(BUENOS AIRES).- Los referentes de River le pidieron a Eduardo Coudet que reincorpore a Germán Pezzella y el entrenador bajó el pulgar. La decisión es definitiva: el defensor campeón del mundo no volverá a trabajar con el plantel profesional y continuará entrenándose de manera diferenciada, según confirmó la dirigencia del Millonario.
El pedido interno surgió después de la derrota frente a Barracas Central y el flojo arranque del semestre. "Algunos referentes del plantel habían planteado la posibilidad de que Pezzella volviera a trabajar junto al grupo principal", explicaron desde el club. La intención era recuperar experiencia y liderazgo en un equipo que quedó golpeado por los últimos resultados.
Sin embargo, la dirigencia y el cuerpo técnico que encabeza Coudet sostuvieron que el apartamiento de Pezzella forma parte de un proyecto deportivo más amplio y que no correspondía dar marcha atrás por una situación puntual. "Desde la dirigencia entendieron que la decisión de apartarlo formaba parte de un proyecto deportivo más amplio", señalaron. La decisión de depurar el plantel fue comunicada antes del inicio de la pretemporada y se mantiene firme.
Pezzella no es el único futbolista que trabaja al margen. En la misma situación están Fabricio Bustos, Maximiliano Salas y Giuliano Galoppo, entre otros. "La dirigencia busca reducir el plantel y darle espacio a nuevas incorporaciones", indicaron fuentes oficiales del club de Núñez.
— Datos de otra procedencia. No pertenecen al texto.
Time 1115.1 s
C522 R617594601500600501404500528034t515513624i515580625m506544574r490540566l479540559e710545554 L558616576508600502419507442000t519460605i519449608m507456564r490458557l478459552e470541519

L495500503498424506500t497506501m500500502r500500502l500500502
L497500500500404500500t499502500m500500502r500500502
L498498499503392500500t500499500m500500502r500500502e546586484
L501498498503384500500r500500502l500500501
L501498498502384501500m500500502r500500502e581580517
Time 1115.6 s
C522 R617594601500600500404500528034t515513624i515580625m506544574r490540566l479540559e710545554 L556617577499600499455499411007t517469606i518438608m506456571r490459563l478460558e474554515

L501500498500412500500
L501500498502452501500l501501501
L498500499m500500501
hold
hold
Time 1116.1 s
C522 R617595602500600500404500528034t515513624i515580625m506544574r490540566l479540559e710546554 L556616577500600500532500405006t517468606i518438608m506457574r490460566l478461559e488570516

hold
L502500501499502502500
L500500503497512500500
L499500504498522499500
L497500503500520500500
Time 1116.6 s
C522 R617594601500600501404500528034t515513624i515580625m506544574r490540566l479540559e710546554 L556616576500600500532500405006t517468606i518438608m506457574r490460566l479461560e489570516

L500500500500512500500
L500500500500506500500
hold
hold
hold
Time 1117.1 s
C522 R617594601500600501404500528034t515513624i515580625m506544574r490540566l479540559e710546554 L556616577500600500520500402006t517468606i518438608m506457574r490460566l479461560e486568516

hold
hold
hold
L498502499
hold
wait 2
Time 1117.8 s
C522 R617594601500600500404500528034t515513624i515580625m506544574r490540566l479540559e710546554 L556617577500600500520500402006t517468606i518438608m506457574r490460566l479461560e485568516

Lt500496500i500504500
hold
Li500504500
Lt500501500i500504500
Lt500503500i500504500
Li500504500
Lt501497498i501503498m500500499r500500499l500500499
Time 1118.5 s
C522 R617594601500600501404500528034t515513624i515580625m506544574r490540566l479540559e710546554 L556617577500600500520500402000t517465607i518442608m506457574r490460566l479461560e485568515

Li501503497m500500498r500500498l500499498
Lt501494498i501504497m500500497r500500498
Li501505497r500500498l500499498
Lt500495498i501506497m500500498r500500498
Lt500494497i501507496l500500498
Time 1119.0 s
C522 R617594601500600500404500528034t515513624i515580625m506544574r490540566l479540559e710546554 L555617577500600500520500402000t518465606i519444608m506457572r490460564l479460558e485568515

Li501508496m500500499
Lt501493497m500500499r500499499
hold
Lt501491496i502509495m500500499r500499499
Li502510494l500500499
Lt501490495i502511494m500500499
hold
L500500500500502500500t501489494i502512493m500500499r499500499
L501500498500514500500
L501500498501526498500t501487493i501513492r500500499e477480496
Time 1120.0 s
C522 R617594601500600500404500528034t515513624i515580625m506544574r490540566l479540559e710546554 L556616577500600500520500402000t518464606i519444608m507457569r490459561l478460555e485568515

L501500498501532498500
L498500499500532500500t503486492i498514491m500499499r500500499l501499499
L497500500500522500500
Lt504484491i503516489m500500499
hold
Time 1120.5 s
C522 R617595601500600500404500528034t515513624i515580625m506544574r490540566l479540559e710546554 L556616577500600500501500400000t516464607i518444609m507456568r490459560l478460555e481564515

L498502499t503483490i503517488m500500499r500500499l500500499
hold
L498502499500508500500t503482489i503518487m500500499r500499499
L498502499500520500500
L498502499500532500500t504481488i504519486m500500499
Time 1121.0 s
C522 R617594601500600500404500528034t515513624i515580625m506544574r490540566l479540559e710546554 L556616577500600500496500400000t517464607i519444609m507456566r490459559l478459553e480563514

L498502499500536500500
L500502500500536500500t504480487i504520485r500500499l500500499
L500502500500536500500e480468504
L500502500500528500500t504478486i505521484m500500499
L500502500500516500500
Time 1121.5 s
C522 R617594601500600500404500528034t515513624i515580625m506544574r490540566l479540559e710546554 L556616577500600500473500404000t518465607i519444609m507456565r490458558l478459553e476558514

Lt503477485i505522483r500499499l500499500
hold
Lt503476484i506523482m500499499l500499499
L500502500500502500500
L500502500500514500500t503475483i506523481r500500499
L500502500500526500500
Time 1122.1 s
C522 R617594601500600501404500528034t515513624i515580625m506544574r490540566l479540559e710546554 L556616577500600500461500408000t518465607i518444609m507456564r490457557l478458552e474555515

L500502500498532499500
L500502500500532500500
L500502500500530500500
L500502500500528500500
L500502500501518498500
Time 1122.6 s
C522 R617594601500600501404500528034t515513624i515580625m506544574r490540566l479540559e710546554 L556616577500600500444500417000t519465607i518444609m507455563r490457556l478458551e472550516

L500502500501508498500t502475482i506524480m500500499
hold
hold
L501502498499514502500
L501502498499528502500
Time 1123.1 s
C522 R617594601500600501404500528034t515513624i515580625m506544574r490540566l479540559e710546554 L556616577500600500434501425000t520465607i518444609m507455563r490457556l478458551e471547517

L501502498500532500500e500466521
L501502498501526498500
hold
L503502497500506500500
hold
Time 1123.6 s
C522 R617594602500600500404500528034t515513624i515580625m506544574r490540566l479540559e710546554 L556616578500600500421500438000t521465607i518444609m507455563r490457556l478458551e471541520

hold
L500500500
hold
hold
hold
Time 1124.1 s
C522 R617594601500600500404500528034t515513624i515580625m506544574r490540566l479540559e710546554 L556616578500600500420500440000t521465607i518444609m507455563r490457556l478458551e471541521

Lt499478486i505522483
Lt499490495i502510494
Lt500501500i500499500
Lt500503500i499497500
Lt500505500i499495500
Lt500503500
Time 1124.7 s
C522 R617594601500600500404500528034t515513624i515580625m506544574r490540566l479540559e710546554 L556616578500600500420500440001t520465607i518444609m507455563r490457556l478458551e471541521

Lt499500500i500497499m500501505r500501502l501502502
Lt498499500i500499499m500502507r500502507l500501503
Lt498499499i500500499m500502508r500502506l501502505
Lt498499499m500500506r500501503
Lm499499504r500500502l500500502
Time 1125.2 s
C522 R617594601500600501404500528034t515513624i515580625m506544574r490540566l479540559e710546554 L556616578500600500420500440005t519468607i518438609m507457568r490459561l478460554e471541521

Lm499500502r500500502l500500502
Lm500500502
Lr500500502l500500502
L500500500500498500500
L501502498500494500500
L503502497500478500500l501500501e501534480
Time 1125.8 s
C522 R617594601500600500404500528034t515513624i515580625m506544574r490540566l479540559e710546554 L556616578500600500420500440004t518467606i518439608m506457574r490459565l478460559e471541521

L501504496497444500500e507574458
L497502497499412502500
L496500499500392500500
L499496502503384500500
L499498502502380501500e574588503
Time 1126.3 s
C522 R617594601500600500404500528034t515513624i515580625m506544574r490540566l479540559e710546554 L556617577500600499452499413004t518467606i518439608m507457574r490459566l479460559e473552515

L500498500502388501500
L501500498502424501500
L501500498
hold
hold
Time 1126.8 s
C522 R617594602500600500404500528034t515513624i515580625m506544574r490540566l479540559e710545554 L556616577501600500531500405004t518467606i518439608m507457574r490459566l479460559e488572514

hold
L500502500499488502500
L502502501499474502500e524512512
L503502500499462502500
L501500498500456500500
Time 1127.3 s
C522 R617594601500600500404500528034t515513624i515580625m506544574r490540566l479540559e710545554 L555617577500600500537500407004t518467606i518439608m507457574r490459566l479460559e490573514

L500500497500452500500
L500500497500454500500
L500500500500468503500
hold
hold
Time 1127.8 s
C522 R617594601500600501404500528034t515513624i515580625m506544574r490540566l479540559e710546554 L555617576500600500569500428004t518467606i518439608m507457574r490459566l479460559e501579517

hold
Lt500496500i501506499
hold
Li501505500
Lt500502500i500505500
El defensor había vuelto a River con la ilusión de ser referente, pero las lesiones y la falta de continuidad le impidieron alcanzar el nivel esperado. Su contrato sigue vigente, aunque el club ya le comunicó que no será tenido en cuenta y trabaja para encontrar una solución que permita cerrar su ciclo. Coudet y la dirigencia mantienen una postura alineada: la depuración del plantel es una de las grandes decisiones de esta nueva etapa y no habrá excepciones, ni siquiera para un campeón del mundo.
Coudet trabaja solamente con los jugadores que considera parte de su proyecto. Puertas adentro transmitió confianza en revertir la situación, aunque sabe que el margen de error es mínimo tras el mal inicio. La caída ante Barracas Central expuso las limitaciones de un equipo en formación y aceleró algunos planteos internos, pero no torció el rumbo de la planificación deportiva.
La dirigencia apunta a reducir el plantel y abrir espacio para nuevas incorporaciones. Por eso, mientras se define el mercado de pases, las negociaciones por los futbolistas apartados continuarán. Pezzella, Bustos, Salas y Galoppo siguen fuera de la estructura principal a la espera de definiciones.
Ahora, el futuro de Pezzella depende de las alternativas que surjan en las próximas semanas. River ya le comunicó que no habrá reincorporación y que deberá buscar una salida o esperar hasta una nueva etapa. El ciclo del defensor en el club, por el momento, está cerrado.